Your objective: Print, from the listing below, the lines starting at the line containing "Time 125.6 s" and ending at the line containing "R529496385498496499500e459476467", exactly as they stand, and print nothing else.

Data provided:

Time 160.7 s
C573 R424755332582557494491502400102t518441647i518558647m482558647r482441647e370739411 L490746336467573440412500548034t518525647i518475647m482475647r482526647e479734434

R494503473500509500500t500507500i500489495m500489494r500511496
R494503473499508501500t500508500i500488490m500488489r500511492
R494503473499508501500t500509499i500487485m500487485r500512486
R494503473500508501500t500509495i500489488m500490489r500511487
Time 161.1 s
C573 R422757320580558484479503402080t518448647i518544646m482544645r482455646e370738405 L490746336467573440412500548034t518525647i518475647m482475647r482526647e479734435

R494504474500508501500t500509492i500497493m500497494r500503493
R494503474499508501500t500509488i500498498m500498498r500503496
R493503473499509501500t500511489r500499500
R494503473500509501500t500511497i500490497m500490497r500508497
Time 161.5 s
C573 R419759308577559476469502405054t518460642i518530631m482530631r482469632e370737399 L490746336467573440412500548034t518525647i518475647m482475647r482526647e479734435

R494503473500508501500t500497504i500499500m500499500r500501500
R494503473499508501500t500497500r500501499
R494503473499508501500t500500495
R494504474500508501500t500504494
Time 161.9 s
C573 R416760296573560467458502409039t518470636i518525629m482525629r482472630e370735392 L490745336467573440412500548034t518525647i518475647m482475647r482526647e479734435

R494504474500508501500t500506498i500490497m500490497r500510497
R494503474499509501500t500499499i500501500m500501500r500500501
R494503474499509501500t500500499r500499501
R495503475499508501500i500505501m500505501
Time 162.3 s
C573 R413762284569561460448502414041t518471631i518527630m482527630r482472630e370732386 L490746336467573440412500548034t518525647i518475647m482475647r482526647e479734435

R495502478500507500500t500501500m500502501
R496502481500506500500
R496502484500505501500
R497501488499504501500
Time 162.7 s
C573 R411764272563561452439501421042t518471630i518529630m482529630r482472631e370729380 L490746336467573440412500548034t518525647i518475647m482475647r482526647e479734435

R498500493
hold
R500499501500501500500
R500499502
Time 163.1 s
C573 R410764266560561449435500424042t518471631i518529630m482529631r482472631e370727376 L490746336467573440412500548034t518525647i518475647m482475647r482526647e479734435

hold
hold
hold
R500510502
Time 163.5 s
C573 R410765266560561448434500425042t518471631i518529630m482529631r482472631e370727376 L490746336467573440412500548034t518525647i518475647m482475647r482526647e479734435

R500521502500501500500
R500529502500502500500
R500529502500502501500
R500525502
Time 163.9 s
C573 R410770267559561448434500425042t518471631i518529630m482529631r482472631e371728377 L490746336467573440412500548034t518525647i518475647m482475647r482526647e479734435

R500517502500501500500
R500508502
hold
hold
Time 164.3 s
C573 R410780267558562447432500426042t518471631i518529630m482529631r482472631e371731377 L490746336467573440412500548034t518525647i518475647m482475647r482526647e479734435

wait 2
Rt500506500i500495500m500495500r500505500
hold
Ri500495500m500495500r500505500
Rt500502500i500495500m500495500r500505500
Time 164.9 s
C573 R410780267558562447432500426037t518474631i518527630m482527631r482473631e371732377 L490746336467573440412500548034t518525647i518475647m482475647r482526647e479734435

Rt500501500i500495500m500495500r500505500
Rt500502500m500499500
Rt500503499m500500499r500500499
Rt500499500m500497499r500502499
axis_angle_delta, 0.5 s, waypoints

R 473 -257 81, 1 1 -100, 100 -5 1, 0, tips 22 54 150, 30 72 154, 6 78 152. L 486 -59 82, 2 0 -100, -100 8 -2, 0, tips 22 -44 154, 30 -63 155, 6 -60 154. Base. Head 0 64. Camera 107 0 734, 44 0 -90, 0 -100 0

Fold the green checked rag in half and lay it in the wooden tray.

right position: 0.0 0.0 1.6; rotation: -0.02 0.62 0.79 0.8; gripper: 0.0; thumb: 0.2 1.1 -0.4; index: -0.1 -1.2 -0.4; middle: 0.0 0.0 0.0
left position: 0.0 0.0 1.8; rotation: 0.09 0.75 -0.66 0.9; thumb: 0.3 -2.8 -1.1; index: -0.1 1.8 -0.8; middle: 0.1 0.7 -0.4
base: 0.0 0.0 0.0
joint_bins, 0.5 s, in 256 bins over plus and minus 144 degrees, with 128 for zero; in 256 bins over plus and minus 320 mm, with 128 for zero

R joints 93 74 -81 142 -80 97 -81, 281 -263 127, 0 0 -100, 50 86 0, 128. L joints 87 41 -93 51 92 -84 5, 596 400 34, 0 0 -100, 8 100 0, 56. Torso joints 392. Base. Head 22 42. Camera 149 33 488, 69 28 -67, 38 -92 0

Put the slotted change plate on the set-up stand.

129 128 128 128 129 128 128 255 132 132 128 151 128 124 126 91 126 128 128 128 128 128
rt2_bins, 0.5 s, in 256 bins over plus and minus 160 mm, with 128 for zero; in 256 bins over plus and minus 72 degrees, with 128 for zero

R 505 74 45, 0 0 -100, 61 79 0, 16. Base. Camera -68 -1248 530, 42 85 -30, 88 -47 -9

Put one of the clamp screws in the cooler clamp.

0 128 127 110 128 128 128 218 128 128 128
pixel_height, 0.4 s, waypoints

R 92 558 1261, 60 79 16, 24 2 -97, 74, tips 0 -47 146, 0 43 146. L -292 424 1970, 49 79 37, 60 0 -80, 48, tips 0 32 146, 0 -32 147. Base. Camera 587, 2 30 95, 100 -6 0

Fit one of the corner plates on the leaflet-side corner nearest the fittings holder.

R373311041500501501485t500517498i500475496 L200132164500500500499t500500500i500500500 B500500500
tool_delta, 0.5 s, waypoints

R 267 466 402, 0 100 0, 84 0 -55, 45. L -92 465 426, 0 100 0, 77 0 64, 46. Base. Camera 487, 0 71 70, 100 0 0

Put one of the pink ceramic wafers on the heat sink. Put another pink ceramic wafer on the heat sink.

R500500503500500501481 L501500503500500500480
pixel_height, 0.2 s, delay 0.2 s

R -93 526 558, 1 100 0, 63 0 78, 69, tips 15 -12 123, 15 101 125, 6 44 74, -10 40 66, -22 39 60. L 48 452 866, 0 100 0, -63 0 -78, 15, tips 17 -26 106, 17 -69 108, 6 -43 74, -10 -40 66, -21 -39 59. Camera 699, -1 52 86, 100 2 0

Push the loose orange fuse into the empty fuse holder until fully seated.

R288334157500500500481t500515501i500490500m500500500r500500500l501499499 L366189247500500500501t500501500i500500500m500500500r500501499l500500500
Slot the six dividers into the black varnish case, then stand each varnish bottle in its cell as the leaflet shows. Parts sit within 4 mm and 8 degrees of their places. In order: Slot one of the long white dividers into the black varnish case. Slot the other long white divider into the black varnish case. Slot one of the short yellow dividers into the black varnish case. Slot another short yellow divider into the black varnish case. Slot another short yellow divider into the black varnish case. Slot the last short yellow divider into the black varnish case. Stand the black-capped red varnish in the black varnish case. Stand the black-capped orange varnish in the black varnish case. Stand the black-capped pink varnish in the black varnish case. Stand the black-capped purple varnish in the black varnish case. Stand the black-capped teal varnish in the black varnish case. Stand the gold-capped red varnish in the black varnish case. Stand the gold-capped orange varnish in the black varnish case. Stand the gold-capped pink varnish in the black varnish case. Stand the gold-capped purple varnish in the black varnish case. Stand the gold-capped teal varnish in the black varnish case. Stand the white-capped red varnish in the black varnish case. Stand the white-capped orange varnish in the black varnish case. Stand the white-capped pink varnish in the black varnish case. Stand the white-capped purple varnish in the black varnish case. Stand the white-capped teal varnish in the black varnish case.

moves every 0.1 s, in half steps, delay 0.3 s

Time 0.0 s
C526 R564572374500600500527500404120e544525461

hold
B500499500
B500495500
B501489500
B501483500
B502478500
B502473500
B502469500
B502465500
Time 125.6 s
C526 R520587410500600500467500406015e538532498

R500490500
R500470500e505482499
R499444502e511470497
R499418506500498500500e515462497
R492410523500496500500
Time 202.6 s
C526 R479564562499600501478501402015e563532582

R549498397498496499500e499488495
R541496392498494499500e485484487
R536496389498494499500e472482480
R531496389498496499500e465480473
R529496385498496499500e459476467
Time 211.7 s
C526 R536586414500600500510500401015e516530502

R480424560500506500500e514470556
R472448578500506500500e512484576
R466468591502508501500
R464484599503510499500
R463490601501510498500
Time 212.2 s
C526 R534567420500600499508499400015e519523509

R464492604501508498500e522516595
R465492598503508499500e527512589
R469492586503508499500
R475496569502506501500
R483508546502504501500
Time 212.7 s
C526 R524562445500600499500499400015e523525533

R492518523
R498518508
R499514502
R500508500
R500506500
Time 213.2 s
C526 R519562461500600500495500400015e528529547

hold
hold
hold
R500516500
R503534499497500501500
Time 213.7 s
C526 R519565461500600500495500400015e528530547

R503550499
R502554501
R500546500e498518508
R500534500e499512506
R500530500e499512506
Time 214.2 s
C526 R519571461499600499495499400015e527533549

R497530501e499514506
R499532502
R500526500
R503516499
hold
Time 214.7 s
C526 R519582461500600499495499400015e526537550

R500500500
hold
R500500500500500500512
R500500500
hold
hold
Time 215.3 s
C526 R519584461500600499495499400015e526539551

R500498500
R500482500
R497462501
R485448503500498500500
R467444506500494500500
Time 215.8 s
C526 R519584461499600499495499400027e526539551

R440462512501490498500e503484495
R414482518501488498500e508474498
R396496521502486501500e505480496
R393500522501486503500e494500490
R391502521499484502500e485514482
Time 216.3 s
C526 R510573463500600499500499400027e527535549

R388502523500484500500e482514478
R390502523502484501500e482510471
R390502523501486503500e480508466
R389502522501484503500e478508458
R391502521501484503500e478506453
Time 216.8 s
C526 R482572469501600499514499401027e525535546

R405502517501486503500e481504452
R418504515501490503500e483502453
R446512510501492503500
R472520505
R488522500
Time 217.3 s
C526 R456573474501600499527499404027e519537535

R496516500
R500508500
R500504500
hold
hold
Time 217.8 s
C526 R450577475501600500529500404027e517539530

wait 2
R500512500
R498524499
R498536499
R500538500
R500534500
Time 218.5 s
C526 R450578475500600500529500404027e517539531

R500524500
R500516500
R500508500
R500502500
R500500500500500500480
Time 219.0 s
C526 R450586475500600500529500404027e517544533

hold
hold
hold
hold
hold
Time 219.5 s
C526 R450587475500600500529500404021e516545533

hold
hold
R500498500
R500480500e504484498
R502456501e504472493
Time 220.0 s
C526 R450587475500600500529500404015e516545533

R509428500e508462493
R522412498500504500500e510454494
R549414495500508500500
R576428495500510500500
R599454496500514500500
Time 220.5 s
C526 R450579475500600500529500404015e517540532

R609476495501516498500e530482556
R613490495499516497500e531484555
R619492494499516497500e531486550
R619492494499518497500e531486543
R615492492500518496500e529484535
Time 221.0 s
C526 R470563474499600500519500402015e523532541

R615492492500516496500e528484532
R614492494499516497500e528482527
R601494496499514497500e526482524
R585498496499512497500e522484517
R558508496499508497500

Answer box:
Time 125.6 s
C526 R520587410500600500467500406015e538532498

R500490500
R500470500e505482499
R499444502e511470497
R499418506500498500500e515462497
R492410523500496500500
Time 202.6 s
C526 R479564562499600501478501402015e563532582

R549498397498496499500e499488495
R541496392498494499500e485484487
R536496389498494499500e472482480
R531496389498496499500e465480473
R529496385498496499500e459476467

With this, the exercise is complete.